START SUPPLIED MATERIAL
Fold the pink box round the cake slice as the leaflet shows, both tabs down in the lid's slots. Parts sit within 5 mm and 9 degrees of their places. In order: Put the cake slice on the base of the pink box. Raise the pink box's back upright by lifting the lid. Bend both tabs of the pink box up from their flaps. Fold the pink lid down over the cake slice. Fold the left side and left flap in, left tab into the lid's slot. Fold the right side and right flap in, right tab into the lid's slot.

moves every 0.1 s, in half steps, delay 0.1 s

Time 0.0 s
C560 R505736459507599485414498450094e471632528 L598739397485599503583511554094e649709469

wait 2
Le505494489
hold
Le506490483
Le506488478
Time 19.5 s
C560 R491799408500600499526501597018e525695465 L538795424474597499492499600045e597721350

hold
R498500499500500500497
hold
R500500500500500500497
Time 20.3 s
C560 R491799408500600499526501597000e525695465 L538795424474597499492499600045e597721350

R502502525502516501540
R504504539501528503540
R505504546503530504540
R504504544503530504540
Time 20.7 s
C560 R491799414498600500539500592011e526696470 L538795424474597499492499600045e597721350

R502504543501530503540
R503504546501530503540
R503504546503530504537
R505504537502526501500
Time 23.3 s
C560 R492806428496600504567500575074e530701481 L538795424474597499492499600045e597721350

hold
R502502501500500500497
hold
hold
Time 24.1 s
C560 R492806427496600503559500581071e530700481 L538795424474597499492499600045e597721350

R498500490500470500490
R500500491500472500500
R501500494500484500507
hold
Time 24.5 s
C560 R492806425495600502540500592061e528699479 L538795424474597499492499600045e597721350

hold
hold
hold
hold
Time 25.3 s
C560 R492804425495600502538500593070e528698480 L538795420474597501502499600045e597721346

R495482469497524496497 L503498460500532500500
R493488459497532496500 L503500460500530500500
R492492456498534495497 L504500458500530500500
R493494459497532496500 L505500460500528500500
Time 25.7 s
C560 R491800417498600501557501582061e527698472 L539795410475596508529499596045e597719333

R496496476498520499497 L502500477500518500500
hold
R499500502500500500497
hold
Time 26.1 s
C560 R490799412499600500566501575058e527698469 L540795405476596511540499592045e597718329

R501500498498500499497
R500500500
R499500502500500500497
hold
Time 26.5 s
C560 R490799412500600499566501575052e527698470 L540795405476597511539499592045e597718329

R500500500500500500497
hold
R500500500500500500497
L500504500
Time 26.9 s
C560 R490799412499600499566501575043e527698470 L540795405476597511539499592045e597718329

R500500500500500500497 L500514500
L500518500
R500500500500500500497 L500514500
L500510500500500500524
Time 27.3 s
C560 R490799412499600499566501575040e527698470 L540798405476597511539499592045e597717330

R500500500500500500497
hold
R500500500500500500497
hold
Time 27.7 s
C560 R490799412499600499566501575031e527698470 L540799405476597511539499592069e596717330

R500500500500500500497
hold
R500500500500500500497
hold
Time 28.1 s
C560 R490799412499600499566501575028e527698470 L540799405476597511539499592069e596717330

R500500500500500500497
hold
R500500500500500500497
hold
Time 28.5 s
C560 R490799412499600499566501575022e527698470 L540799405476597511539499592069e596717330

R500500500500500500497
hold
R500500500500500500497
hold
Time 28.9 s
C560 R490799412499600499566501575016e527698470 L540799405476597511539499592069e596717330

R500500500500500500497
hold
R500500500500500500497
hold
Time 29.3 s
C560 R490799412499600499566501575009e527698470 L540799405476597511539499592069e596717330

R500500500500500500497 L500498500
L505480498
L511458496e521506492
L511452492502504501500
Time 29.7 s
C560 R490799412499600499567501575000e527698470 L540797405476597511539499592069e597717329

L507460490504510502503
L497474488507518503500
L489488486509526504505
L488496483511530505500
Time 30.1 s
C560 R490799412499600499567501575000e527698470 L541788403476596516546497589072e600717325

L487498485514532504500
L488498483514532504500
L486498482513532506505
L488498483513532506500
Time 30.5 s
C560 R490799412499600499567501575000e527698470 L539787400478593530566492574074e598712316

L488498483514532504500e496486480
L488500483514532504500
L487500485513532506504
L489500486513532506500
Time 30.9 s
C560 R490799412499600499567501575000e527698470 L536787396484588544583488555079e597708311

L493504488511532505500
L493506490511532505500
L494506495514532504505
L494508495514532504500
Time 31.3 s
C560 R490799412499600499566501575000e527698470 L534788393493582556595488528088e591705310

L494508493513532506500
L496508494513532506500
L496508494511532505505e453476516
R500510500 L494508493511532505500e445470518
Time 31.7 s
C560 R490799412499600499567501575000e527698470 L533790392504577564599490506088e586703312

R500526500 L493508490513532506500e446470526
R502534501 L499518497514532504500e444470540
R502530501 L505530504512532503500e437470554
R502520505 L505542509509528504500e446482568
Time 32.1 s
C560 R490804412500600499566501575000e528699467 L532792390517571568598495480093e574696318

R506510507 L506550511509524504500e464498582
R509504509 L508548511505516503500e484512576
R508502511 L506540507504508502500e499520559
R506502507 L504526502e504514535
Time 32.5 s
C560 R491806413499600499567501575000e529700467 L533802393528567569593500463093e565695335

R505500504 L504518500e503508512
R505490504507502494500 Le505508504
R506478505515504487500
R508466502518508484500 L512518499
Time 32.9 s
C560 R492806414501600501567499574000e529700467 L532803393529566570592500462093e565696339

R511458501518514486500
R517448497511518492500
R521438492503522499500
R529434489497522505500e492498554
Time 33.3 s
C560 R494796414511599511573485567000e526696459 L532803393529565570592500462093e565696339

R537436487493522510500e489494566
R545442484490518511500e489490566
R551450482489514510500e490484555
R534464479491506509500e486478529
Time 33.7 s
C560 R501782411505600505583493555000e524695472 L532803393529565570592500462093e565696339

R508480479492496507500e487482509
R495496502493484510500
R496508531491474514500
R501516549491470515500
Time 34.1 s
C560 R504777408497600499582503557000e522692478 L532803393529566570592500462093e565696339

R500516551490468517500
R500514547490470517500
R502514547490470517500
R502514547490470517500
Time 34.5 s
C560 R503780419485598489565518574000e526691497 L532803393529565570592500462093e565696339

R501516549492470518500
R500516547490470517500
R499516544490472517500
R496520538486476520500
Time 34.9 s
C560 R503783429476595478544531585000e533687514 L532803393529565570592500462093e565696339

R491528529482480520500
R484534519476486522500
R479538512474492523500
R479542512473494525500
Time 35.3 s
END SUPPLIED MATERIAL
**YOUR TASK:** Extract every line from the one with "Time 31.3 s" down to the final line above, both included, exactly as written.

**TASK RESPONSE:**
Time 31.3 s
C560 R490799412499600499566501575000e527698470 L534788393493582556595488528088e591705310

L494508493513532506500
L496508494513532506500
L496508494511532505505e453476516
R500510500 L494508493511532505500e445470518
Time 31.7 s
C560 R490799412499600499567501575000e527698470 L533790392504577564599490506088e586703312

R500526500 L493508490513532506500e446470526
R502534501 L499518497514532504500e444470540
R502530501 L505530504512532503500e437470554
R502520505 L505542509509528504500e446482568
Time 32.1 s
C560 R490804412500600499566501575000e528699467 L532792390517571568598495480093e574696318

R506510507 L506550511509524504500e464498582
R509504509 L508548511505516503500e484512576
R508502511 L506540507504508502500e499520559
R506502507 L504526502e504514535
Time 32.5 s
C560 R491806413499600499567501575000e529700467 L533802393528567569593500463093e565695335

R505500504 L504518500e503508512
R505490504507502494500 Le505508504
R506478505515504487500
R508466502518508484500 L512518499
Time 32.9 s
C560 R492806414501600501567499574000e529700467 L532803393529566570592500462093e565696339

R511458501518514486500
R517448497511518492500
R521438492503522499500
R529434489497522505500e492498554
Time 33.3 s
C560 R494796414511599511573485567000e526696459 L532803393529565570592500462093e565696339

R537436487493522510500e489494566
R545442484490518511500e489490566
R551450482489514510500e490484555
R534464479491506509500e486478529
Time 33.7 s
C560 R501782411505600505583493555000e524695472 L532803393529565570592500462093e565696339

R508480479492496507500e487482509
R495496502493484510500
R496508531491474514500
R501516549491470515500
Time 34.1 s
C560 R504777408497600499582503557000e522692478 L532803393529566570592500462093e565696339

R500516551490468517500
R500514547490470517500
R502514547490470517500
R502514547490470517500
Time 34.5 s
C560 R503780419485598489565518574000e526691497 L532803393529565570592500462093e565696339

R501516549492470518500
R500516547490470517500
R499516544490472517500
R496520538486476520500
Time 34.9 s
C560 R503783429476595478544531585000e533687514 L532803393529565570592500462093e565696339

R491528529482480520500
R484534519476486522500
R479538512474492523500
R479542512473494525500
Time 35.3 s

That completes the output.